Added sugar delivers calories without meaningful nutrition, which crowds out the vitamins, minerals, and fiber children need for growth. The health consequences go beyond weight gain. High sugar intake in childhood raises the risk of obesity, high blood pressure, heart disease risk factors, and certain cancers later in life. Dental cavities remain one of the most common chronic conditions in children, and sugar is a primary driver.

For children who are already overweight, excess sugar appears to worsen insulin resistance, a condition where the body’s cells stop responding normally to the hormone that regulates blood sugar. This is a precursor to type 2 diabetes. A large study tracking 592 adolescents also found that higher fructose consumption at age 14 was independently linked to increased odds of fatty liver disease by age 17. Fatty liver, once considered an adult condition, is now diagnosed in children at rising rates.

Where the Sugar Hides

The obvious sources, like candy, soda, and cookies, account for only part of a child’s sugar intake. Much of it comes from foods that don’t taste particularly sweet. Flavored yogurt, granola bars, breakfast cereals, ketchup, pasta sauce, and even bread can contain significant amounts of added sugar. Flavored milk is common enough in schools that the USDA now requires school milk to contain no more than 10 grams of added sugar per 8-ounce serving starting in the 2025-26 school year. By 2027-28, school meals overall must cap added sugars at 10% of weekly calories.

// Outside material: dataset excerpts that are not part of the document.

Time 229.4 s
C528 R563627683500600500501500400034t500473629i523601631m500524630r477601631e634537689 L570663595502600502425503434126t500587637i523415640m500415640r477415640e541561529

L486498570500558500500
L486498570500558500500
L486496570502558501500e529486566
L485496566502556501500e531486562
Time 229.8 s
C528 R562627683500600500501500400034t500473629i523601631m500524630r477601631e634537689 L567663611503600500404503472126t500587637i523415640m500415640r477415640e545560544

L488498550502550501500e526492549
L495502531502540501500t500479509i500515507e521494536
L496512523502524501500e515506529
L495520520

Reading ingredient lists helps you spot sugar that goes by other names. The CDC identifies several to watch for:

  • Sugars: cane sugar, confectioner’s sugar, turbinado sugar
  • Syrups: corn syrup, high-fructose corn syrup, rice syrup
  • Other sweeteners: molasses, caramel, honey, agave
  • Ingredients ending in “-ose”: glucose, fructose, maltose, dextrose, sucrose
  • Juice concentrates: listed simply as “juice” on some labels

The nutrition facts panel now lists “Added Sugars” as a separate line beneath “Total Sugars,” which makes tracking much easier than scanning ingredient lists alone.

Fruit Juice Counts Too

Fruit juice is one of the sneakiest sugar sources in a child’s diet. Even 100% juice with no added sugar contains concentrated natural sugars without the fiber that whole fruit provides. The American Academy of Pediatrics recommends no juice at all for babies under 12 months. For children ages 1 to 6, the limit is 4 to 6 ounces per day, ideally served as part of a meal rather than sipped throughout the day.

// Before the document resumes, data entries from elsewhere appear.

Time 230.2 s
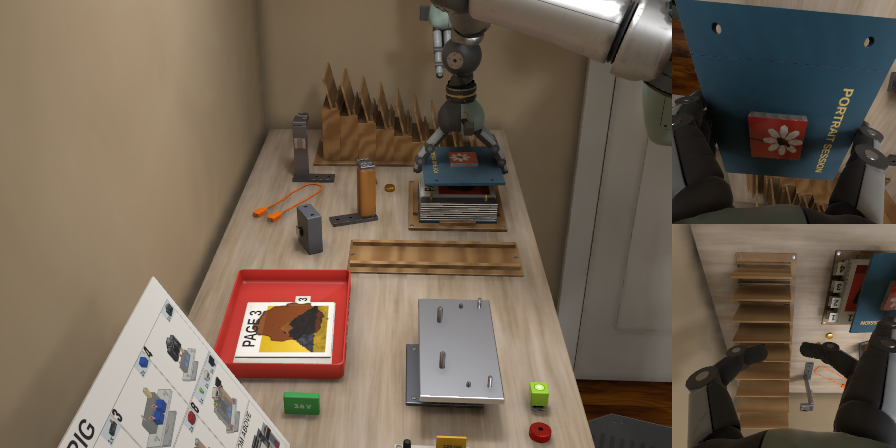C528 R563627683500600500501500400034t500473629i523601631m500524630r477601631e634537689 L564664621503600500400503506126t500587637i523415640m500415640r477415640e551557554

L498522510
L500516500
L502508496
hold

A small 6-ounce box of apple juice contains about 18 grams of sugar. That alone accounts for more than 70% of the daily added-sugar budget under the AHA guideline. Whole fruit is always the better option: it delivers the same vitamins along with fiber that slows sugar absorption and helps kids feel full.

Practical Ways to Cut Back

Reducing a child’s sugar intake doesn’t require eliminating all sweets overnight. Small, consistent changes tend to stick better than dramatic overhauls. Swapping flavored yogurt for plain yogurt with fresh berries, for example, can cut 10 to 15 grams of added sugar from a single snack. Replacing juice boxes with water or milk removes another significant source.

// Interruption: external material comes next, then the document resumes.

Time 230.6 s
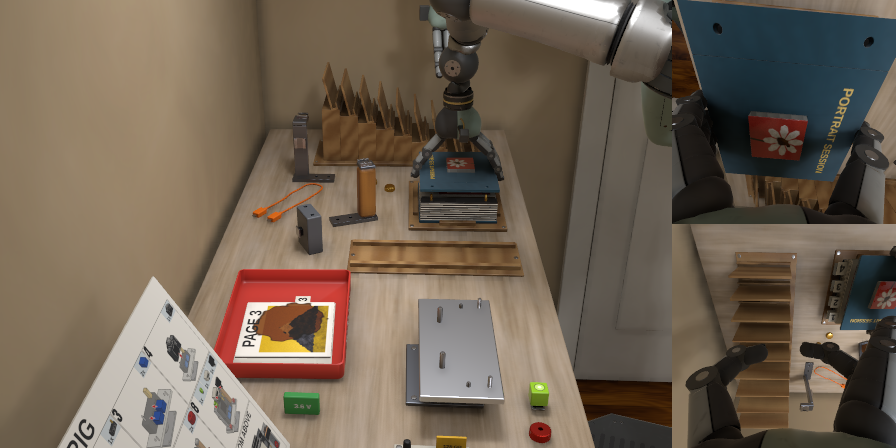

Breakfast is often the meal with the most hidden sugar. Many cereals marketed to children contain 10 to 12 grams of added sugar per serving. Choosing cereals with fewer than 6 grams per serving, or switching to oatmeal with fruit, makes a noticeable dent. Similarly, swapping store-bought granola bars for sliced apples with peanut butter trades processed sugar for protein and fiber.

For younger children who haven’t yet developed a strong preference for sweet foods, the most effective strategy is simply not introducing those flavors early. The recommendation to avoid all added sugar before age 2 exists partly because taste preferences formed in the first years of life tend to persist. Children who grow up drinking water instead of juice and eating unsweetened snacks are more likely to prefer those foods as they get older.

Older kids and teens who are used to high-sugar foods often respond better to gradual reductions. Diluting juice with water, choosing smaller dessert portions, and limiting sugary drinks to occasional treats rather than daily habits can bring intake closer to the recommended range over weeks and months without turning meals into a battle.